Ce que je peux vous dire en premier, c’est que nous allons mettre le client au centre de notre stratégie. Quand je dis client, j’entends par là le courtier, l’agent et l’assuré. Donc, nous allons passer d’une structure organisationnelle orientée produit vers une autre orientée client. Le but est d’être plus proche de nos clients et de leur assurer un meilleur service, une meilleure satisfaction et donc une fidélisation. Deuxièmement, nous allons nous rapprocher encore plus de la CDG de sorte à mieux profiter de notre appartenance. De la même manière, nous continuerons à développer les synergies créées jusque-là avec le Groupe Holmarcom.

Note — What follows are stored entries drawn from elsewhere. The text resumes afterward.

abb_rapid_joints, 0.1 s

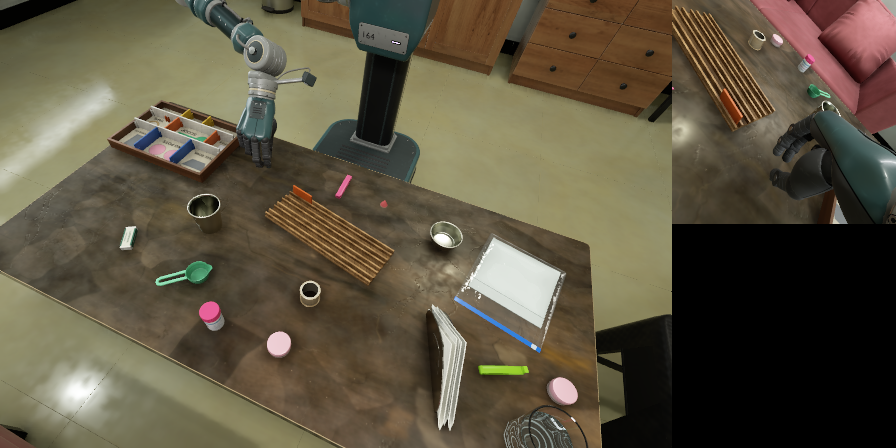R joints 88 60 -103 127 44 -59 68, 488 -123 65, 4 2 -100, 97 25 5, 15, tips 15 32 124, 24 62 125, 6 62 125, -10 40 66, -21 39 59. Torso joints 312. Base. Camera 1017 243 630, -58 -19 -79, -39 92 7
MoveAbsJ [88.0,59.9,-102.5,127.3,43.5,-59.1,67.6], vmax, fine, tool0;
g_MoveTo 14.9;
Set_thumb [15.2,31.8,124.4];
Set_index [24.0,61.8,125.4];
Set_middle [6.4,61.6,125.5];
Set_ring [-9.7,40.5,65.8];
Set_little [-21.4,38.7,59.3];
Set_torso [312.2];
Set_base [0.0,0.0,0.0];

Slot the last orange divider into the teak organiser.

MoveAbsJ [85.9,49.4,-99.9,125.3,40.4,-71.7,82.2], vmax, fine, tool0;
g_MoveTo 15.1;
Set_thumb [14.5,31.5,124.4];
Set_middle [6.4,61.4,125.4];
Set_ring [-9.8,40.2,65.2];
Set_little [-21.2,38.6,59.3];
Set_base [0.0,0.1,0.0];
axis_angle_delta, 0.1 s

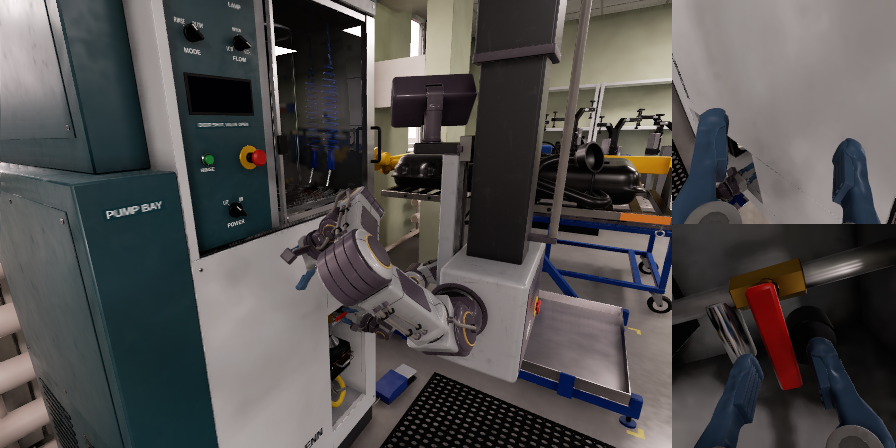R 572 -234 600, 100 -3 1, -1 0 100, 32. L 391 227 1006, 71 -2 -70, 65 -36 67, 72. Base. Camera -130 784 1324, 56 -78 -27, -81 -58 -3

Et puis, nous allons renforcer notre stratégie qui est orientée vers la profitabilité, non seulement par le biais d’une politique de tarification adéquate, mais surtout en inculquant une culture de prévention aux assurés. Lorsqu’un risque est déficitaire, on ne peut pas augmenter indéfiniment la prime, il faut aussi chercher les causes du déficit, et donc comment le réduire.

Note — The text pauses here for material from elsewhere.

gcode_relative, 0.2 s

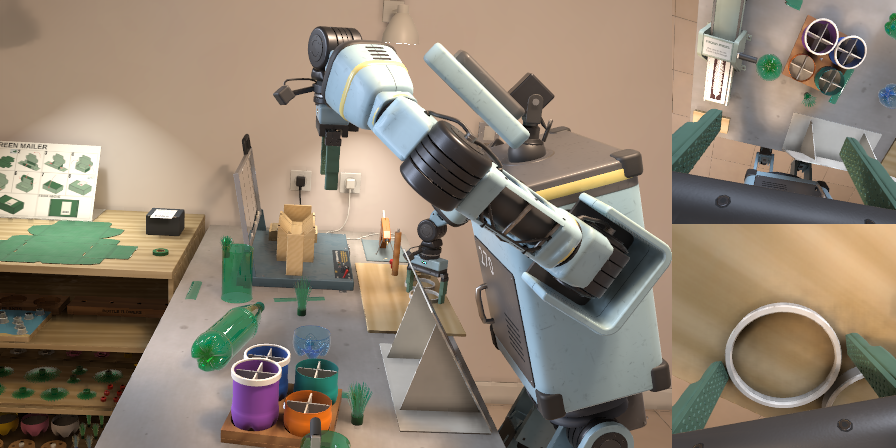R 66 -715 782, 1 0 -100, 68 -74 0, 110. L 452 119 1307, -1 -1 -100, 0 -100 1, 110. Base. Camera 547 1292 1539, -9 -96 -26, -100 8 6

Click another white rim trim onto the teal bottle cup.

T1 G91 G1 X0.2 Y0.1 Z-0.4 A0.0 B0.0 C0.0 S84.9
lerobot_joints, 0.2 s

Et enfin, nous allons essayer de booster la productivité au sein de la compagnie en optimisant l’usage des technologies de l’information afin de pouvoir réduire les coûts et les délais d’exécution…

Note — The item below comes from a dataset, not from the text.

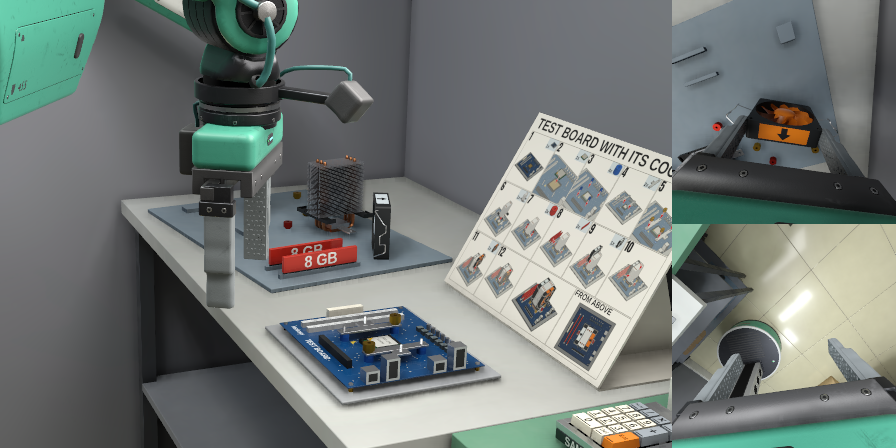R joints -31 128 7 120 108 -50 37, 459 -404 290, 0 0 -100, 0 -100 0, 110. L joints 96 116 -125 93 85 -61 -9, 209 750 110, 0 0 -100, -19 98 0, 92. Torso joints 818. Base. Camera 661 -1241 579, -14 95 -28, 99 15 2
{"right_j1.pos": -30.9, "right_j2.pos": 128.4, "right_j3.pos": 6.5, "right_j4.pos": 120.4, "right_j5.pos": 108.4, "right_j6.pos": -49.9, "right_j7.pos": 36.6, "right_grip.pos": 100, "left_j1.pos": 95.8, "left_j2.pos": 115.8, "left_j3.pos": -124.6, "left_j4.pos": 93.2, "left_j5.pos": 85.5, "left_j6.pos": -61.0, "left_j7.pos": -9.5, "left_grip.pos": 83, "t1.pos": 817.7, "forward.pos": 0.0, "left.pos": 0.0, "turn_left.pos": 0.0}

- F. N. H. : Quelle appréciation faites-vous de l’avenir du secteur des assurances à l’aune de tous ces changements (contrôle de risque, contrat-programme, accords de libre-échange…) ?
- A. L. : Je pense que le secteur va devenir de plus en plus sécurisé. Je suis confiant quant à son développement parce qu’il y a un contrat-programme qui vise à élargir la couverture à une plus grande partie de la population et lui offrir une meilleure protection et, par là, démultiplier le chiffre d’affaires du secteur au cours des cinq prochaines années. Je pense que l’on va vers une plus grande maturité des compagnies d’assurance. Elles seront plus responsables et se contrôleront elles-mêmes à travers le contrôle interne.
- F. N. H. : Est-ce qu’aujourd’hui on peut penser, en toute tranquillité, que nos compagnies sont à même d’affronter leurs concurrentes étrangères ?
- A. L. : Il faut prendre la question très au sérieux en cas d’implantation de compagnies européennes ou américaines avec leurs moyens informatiques, leurs bases de données, leurs outils de segmentation du marché et de tarification, leurs techniques de vente, surtout au niveau du marché du particulier et de l’automobile. Il faut donc se mettre à niveau. Je suis persuadé que l’on y arrivera.